Thrombosis and Anticoagulant Therapy Among Pediatric Cancer Patients: Real-Life Data

Hasan Hashem 1, Momen Zeineddin 1, Rayan Bater 2, Nisreen Amayiri 1, Wiam Al Qasem 3, Bilasan Hammo 1, Iyad Sultan 1, Rama AlMasri 4, Hikmat Abdel-Razeq 2,5,
Editors: Alexander Muacevic, John R Adler
PMCID: PMC8719720  PMID: 34987942

Abstract

Background: Venous thromboembolism (VTE) in children is relatively rare, and more so among those with cancer. In this study, we report the characteristics and outcomes of children with cancer-associated thrombosis.

Methods: We reviewed institutional databases for all children with cancer and a diagnosis of VTE at King Hussein Cancer Center in Jordan. Variables reviewed are patients’ clinical characteristics, treatment for cancer, and anticoagulation therapy.

Results: Between January 2011 and December 2018, a total of 45 patients fulfilled the inclusion criteria, and the median age was 10.4 (0.8-17.9) years. The most common underlying diagnosis was acute lymphoblastic leukemia (n = 13, 29%). At the time of VTE, 29 (64.4%) patients were receiving chemotherapy, and eight (17.8%) had a central venous catheter (CVC). The majority of patients (n = 37, 82%) developed VTE within 30 days of hospitalization. Thrombosis mostly involved the extremities (n = 23, 51%) and sagittal vein (n = 12, 26.7%). All patients were treated with low-molecular-weight heparin (LMWH), complicated by bleeding in three (6.6%) patients.

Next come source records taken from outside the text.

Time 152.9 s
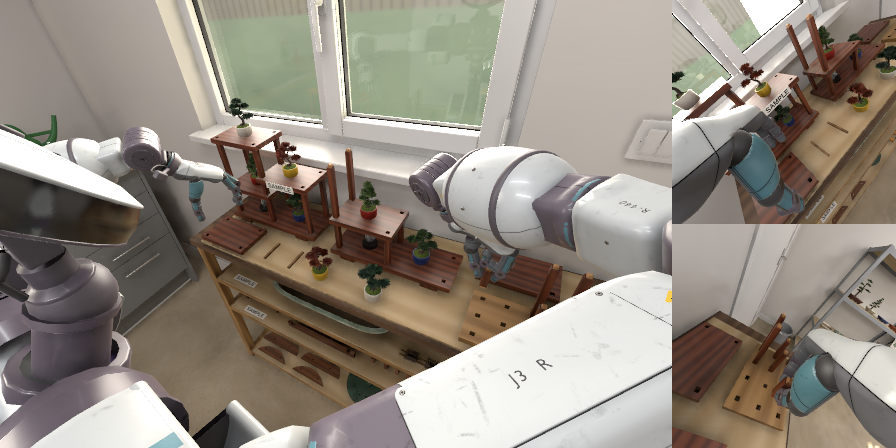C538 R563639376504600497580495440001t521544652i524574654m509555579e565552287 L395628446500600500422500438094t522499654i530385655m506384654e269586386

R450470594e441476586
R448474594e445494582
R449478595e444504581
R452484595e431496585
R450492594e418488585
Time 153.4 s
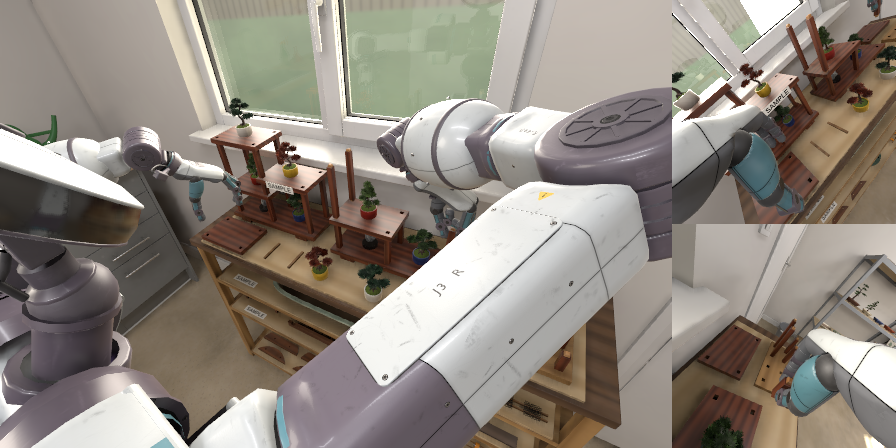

Conclusion: In contrast to adults, VTE in pediatric cancer patients is more associated with chemotherapy and recent hospitalization. LMWH is a safe and effective therapy for children with cancer who develop VTE.

Keywords: thromboprophylaxis, anticoagulation, venous thromboembolism, pediatrics thrombosis, cancer

Introduction

Venous thromboembolism (VTE), including deep vein thrombosis (DVT) or pulmonary embolism (PE), is a known complication of malignancy [1]. The majority of studies investigating incidence, risk factors, and treatment of VTE in the setting of cancer have focused on the adult population [2,3]. While VTE is rare in children with cancer, it has been increasingly diagnosed [4-8].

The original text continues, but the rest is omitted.